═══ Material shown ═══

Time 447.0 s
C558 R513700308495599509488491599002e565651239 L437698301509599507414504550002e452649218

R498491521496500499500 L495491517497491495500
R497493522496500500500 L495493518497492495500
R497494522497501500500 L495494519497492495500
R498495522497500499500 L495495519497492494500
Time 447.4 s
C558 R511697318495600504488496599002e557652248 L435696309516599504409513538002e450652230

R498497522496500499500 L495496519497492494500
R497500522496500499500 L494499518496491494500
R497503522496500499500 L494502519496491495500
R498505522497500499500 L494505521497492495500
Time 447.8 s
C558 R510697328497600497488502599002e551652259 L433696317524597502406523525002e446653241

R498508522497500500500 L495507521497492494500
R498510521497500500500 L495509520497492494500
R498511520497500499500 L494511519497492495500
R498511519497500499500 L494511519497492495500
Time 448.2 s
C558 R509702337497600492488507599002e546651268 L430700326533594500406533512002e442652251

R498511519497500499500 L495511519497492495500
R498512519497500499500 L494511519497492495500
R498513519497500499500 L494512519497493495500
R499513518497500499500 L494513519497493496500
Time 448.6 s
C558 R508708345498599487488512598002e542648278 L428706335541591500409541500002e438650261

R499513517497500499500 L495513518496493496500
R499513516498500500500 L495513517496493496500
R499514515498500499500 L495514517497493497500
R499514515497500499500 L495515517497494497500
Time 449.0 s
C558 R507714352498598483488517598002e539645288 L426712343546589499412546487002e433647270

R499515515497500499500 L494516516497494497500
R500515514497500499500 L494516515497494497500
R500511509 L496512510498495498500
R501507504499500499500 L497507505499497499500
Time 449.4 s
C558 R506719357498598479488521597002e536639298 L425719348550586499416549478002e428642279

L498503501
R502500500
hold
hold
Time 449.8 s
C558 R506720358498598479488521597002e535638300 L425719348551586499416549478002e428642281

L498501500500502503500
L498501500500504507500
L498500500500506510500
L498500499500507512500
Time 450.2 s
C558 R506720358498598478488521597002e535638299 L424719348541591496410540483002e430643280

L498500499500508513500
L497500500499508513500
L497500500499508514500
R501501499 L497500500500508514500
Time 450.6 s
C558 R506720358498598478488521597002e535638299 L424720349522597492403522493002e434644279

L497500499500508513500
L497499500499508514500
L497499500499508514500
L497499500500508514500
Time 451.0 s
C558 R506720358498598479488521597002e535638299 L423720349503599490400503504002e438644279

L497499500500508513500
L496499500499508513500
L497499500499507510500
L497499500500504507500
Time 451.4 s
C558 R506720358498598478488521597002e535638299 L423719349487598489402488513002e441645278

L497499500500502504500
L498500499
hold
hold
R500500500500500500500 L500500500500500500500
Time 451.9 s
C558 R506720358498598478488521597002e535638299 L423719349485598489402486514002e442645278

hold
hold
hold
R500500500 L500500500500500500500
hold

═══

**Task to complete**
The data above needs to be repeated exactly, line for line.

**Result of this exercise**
Time 447.0 s
C558 R513700308495599509488491599002e565651239 L437698301509599507414504550002e452649218

R498491521496500499500 L495491517497491495500
R497493522496500500500 L495493518497492495500
R497494522497501500500 L495494519497492495500
R498495522497500499500 L495495519497492494500
Time 447.4 s
C558 R511697318495600504488496599002e557652248 L435696309516599504409513538002e450652230

R498497522496500499500 L495496519497492494500
R497500522496500499500 L494499518496491494500
R497503522496500499500 L494502519496491495500
R498505522497500499500 L494505521497492495500
Time 447.8 s
C558 R510697328497600497488502599002e551652259 L433696317524597502406523525002e446653241

R498508522497500500500 L495507521497492494500
R498510521497500500500 L495509520497492494500
R498511520497500499500 L494511519497492495500
R498511519497500499500 L494511519497492495500
Time 448.2 s
C558 R509702337497600492488507599002e546651268 L430700326533594500406533512002e442652251

R498511519497500499500 L495511519497492495500
R498512519497500499500 L494511519497492495500
R498513519497500499500 L494512519497493495500
R499513518497500499500 L494513519497493496500
Time 448.6 s
C558 R508708345498599487488512598002e542648278 L428706335541591500409541500002e438650261

R499513517497500499500 L495513518496493496500
R499513516498500500500 L495513517496493496500
R499514515498500499500 L495514517497493497500
R499514515497500499500 L495515517497494497500
Time 449.0 s
C558 R507714352498598483488517598002e539645288 L426712343546589499412546487002e433647270

R499515515497500499500 L494516516497494497500
R500515514497500499500 L494516515497494497500
R500511509 L496512510498495498500
R501507504499500499500 L497507505499497499500
Time 449.4 s
C558 R506719357498598479488521597002e536639298 L425719348550586499416549478002e428642279

L498503501
R502500500
hold
hold
Time 449.8 s
C558 R506720358498598479488521597002e535638300 L425719348551586499416549478002e428642281

L498501500500502503500
L498501500500504507500
L498500500500506510500
L498500499500507512500
Time 450.2 s
C558 R506720358498598478488521597002e535638299 L424719348541591496410540483002e430643280

L498500499500508513500
L497500500499508513500
L497500500499508514500
R501501499 L497500500500508514500
Time 450.6 s
C558 R506720358498598478488521597002e535638299 L424720349522597492403522493002e434644279

L497500499500508513500
L497499500499508514500
L497499500499508514500
L497499500500508514500
Time 451.0 s
C558 R506720358498598479488521597002e535638299 L423720349503599490400503504002e438644279

L497499500500508513500
L496499500499508513500
L497499500499507510500
L497499500500504507500
Time 451.4 s
C558 R506720358498598478488521597002e535638299 L423719349487598489402488513002e441645278

L497499500500502504500
L498500499
hold
hold
R500500500500500500500 L500500500500500500500
Time 451.9 s
C558 R506720358498598478488521597002e535638299 L423719349485598489402486514002e442645278

hold
hold
hold
R500500500 L500500500500500500500
hold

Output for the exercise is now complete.